De Bianchi à Autobianchi : une aventure humaine et industrielle transalpine émouvante (partie 1/2) !

Nous devons cette aventure à un homme exceptionnel, Edoardo Bianchi, qui, à 20 ans, créa un atelier mécanique en 1885 dans le centre historique de Milan, Via Nirone, il y a 140 ans ! Si on devait résumer ce que fut Bianchi, une seule photographie suffit, mais quelle photographie : celle de Fausto Coppi dans le Tour d’Italie de 1949 avec un maillot et un vélo Bianchi, accompagné par la voiture suiveuse Bianchi S9, l’excellence !

ABSOLUTELY CARS vous invite à redécouvrir les automobiles Bianchi dans ce premier article, puis les Autobianchi dans le suivant.

Bianchi et Fausto Coppi, un binôme éternel !

Edoardo Bianchi (1865-1946), orphelin à 4 ans et placé dans l’orphelinat Martinitt, créa un atelier en 1885 à Milan dédié à la réparation et à la construction des bicyclettes. En 1888, il équipa ses petites reines de pneumatiques inventés par John Boyd Dunlop (1840-1921).

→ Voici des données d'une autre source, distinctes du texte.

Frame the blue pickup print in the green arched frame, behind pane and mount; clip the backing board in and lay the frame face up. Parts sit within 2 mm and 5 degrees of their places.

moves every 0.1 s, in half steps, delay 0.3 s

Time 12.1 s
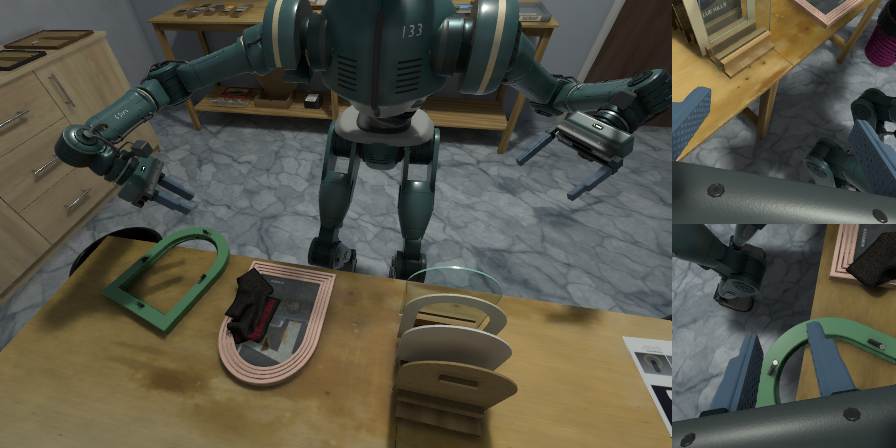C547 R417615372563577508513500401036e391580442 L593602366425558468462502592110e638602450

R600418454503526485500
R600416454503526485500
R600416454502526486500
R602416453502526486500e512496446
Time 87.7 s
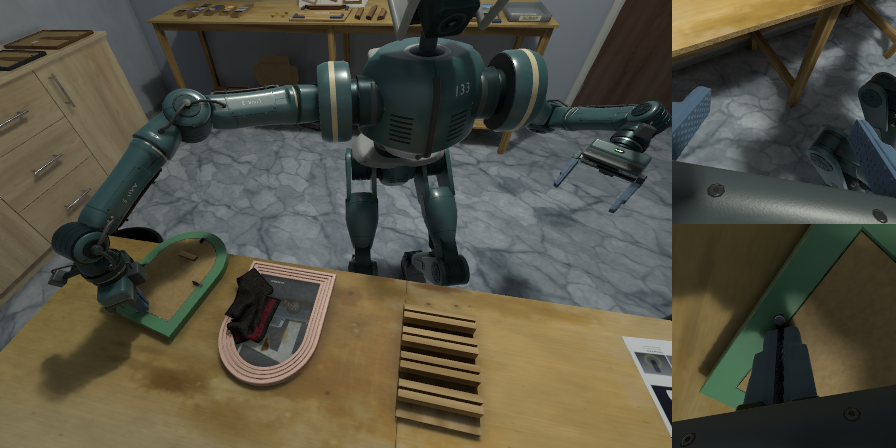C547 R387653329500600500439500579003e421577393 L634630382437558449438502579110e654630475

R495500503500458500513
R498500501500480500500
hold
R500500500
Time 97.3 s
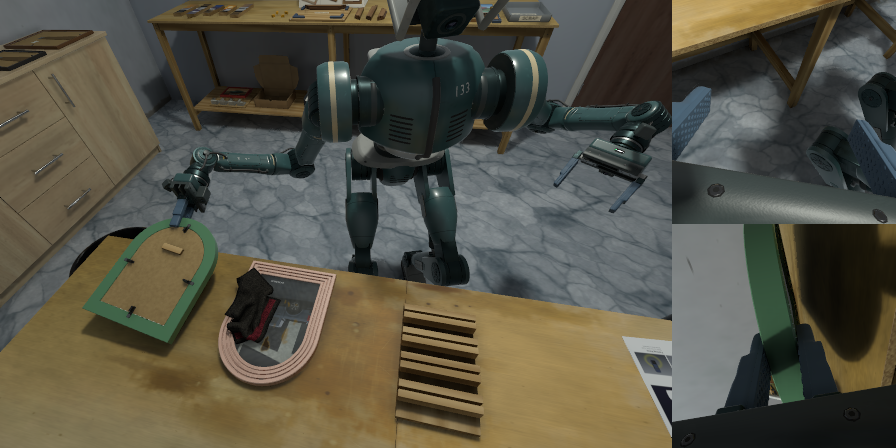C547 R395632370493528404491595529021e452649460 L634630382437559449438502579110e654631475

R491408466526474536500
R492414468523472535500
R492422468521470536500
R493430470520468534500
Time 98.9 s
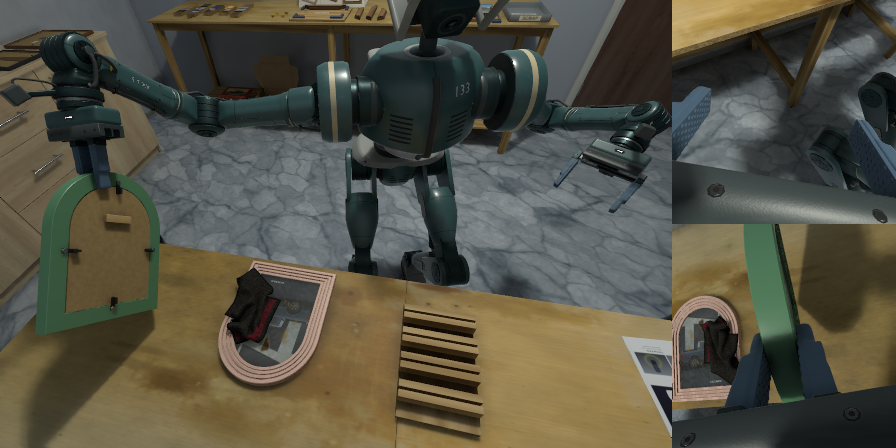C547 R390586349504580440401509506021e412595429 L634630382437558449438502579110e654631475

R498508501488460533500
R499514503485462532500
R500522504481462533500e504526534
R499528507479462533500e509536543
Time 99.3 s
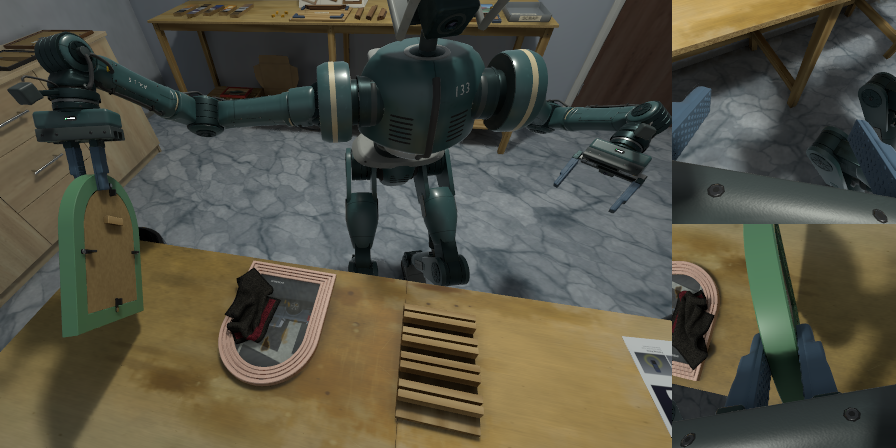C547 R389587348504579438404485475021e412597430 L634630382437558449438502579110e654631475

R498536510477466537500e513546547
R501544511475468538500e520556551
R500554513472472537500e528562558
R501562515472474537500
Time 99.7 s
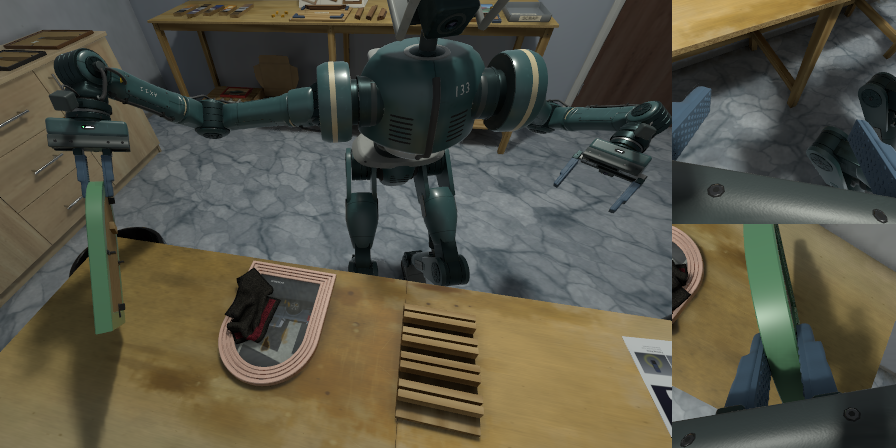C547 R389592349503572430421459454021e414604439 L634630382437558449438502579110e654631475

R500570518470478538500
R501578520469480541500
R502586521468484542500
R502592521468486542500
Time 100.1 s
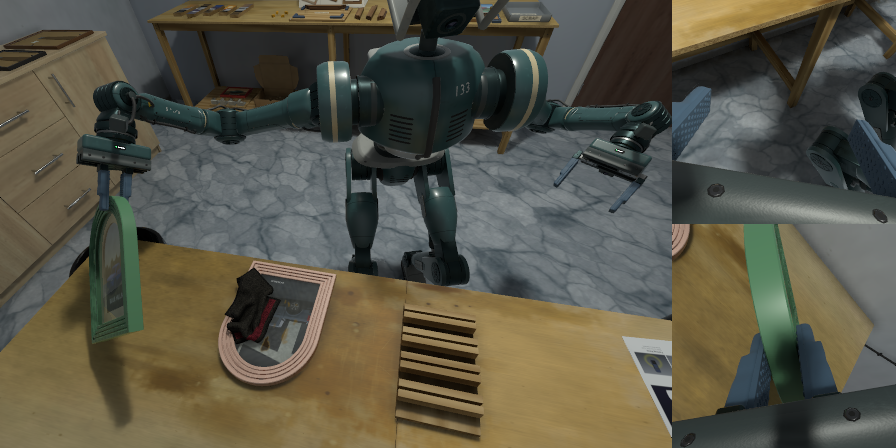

En 1895, il fut invité par la reine Marguerite de Savoie (1851-1926), épouse du roi Humbert 1er, en vacances à Monza, pour lui montrer le fonctionnement d’une bicyclette et lui apprendre à s’en servir. Il arriva avec une bicyclette dédiée à une femme, une première ! L’impact médiatique fut fulgurant, Edoardo Bianchi reçut le titre de « fournisseur officiel de la Maison royale » et les commandes affluèrent de toute l’Italie et de l’étranger. En 1897, il motorisa une bicyclette avec un monocylindre De Dion-Bouton. La branche motocyclette ne s’éteignit qu’en 1967. Pour développer ses activités, il fit construire une usine Via Nino Bixio, sa production débutant en 1902.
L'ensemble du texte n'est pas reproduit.